That heart-stopping smile drops off his face, and his expression falls into the familiar cold one you’re used to receiving. Finally, the uncomfortable knot in your chest comes undone, but it’s replaced by a different discomfort.
“I don’t know what you mean.”
You scoff, annoyed that he’s not willing to acknowledge his odd behavior. “Yes, you do. Why are you acting like you don’t hate me all of a sudden?”
His gaze becomes hard, but you swear you see a tinge of sadness somewhere in that cold look. “I don’t hate you.”

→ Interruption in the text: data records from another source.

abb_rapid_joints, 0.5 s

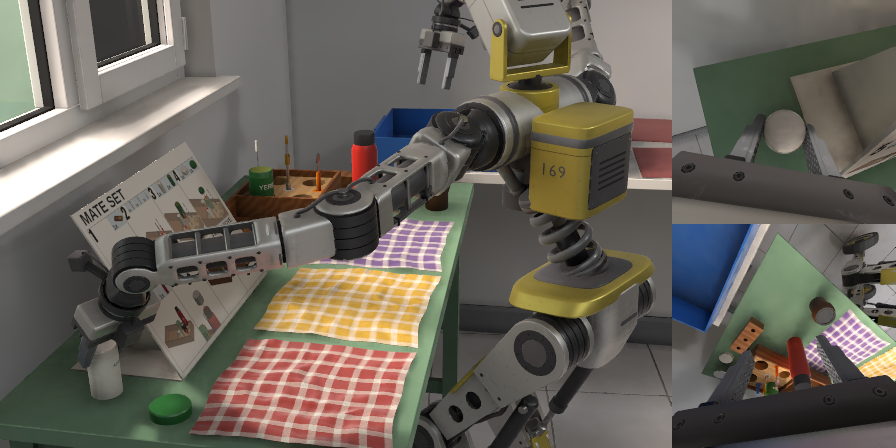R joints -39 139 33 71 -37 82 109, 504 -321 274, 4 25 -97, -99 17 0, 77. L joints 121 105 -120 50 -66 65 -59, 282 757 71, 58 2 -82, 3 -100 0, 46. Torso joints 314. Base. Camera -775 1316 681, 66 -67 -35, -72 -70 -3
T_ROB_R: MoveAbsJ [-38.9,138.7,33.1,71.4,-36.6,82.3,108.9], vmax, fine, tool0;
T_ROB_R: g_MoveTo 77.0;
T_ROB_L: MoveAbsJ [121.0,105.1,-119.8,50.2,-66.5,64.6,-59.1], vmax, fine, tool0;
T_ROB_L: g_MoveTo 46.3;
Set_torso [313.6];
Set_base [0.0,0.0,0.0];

You can’t understand why he’s lying, and so blatantly at that. It’s obvious that he’s hated you since you inadvertently picked holes in his first major presentation. He’s been out to get you ever since, and you’re not sure why he’s trying to act like you don’t know exactly how he feels about you.
“Right.” You scoff incredulously. “You telling the entire office that you’re capable of doing this project without my help was out of fondness.”
A blush slowly crawls up Seokmin’s neck and spreads across his face. “That—!”
“Oh, and I guess you did me a favor by telling our boss that ‘no woman should spend Valentine’s Day working!’”
Seokmin feels himself start to panic because he had said that, but it’s really not what you think. And he has to clear that up. Like now.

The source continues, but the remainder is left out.